Approximately 37% of the customers get stalled in the implementation of their Secure Endpoint solution. Here are 4 strategies you can use to get the most out of your investment in Secure Endpoint.
1. Utilise features that stop day zero attacks
As a starting point, utilise detection features to help uncover exploits and vulnerabilities in user devices to fend off day zero style attacks. Key base features to implement are Malicious Activity Prevention (MAP) and Exploit Prevention (EP). Here’s where Malicious Activity Prevention and Exploit Prevention fall in the protection spectrum.

Check out this post if you want to utilise this feature in your environment or read more about exploit prevention in detail in this whitepaper
2. Employ additional features
On top of MAP and EP, there are some other protection mechanisms you can use to broaden the scope of protection:
- System Process Protection (connector version 6.0.5 and later) blocks attacks on critical Windows system processes compromised through memory injection attacks by other processes.
- Device Flow Correlation allows to monitor network activity and determines which action the AMP Connector should take when connections to malicious hosts are detected.
- Behavioral Protection prevents malicious activity that matches a set of behavioral signatures.
If you wish to utilise these features, check out this blog post which guides you through enabling one of them. Get more details about MAP, EP, and other protection mechanisms in this whitepaper.
3. Expand connector deployment to first group of users
Once you complete alpha and beta deployment (Lab or Gold user groups), it’s time to go into production and start expanding it into other user devices in your organisation. Cisco recommends using Cisco AnyConnect client, Microsoft SCCM, Altiris, Jamf etc. As a guideline, you should aim to deploy anywhere between 25-50% of the licensed connectors. To help you with this, here's a primer on the deployment strategy in this best practices guide.
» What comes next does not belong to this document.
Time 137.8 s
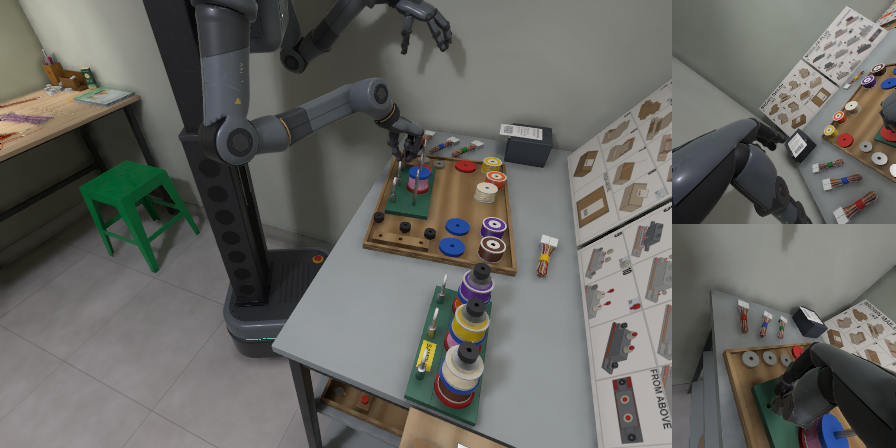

To learn more about how you can expand your connector deployment, check out this blog post
3. Convert connectors from Audit to Protect mode
Lastly, and perhaps the turning point in the deployment, is to convert connector groups into protect mode. Audit is a great way to tune policies in the alpha stage which helps you identify exclusions, but it doesn’t prevent any malicious activity. About 55% of the users fail to convert connectors to protect mode, resulting in slow time to value and your organisation is left vulnerable to malware. We recommend extending the below features to at least 30% of your licensed connectors at this point of your roll out. Here’s a good example of a policy set you can use for Workstations:
● Files: Quarantine
● Network: Block
● Malicious Activity Protection: Quarantine
● System Process Protection: Protect
● Script Protection: Quarantine
● Exploit Prevention: Block
● Exploit Prevention - Script Control: Audit
● Behavioral Protection: Protect
We have a detailed walk through on how to turn on protect modes on detection engines in this blog post here. Read more about each of the features described above in the Secure Endpoint user guide.
Comment below with questions on these features.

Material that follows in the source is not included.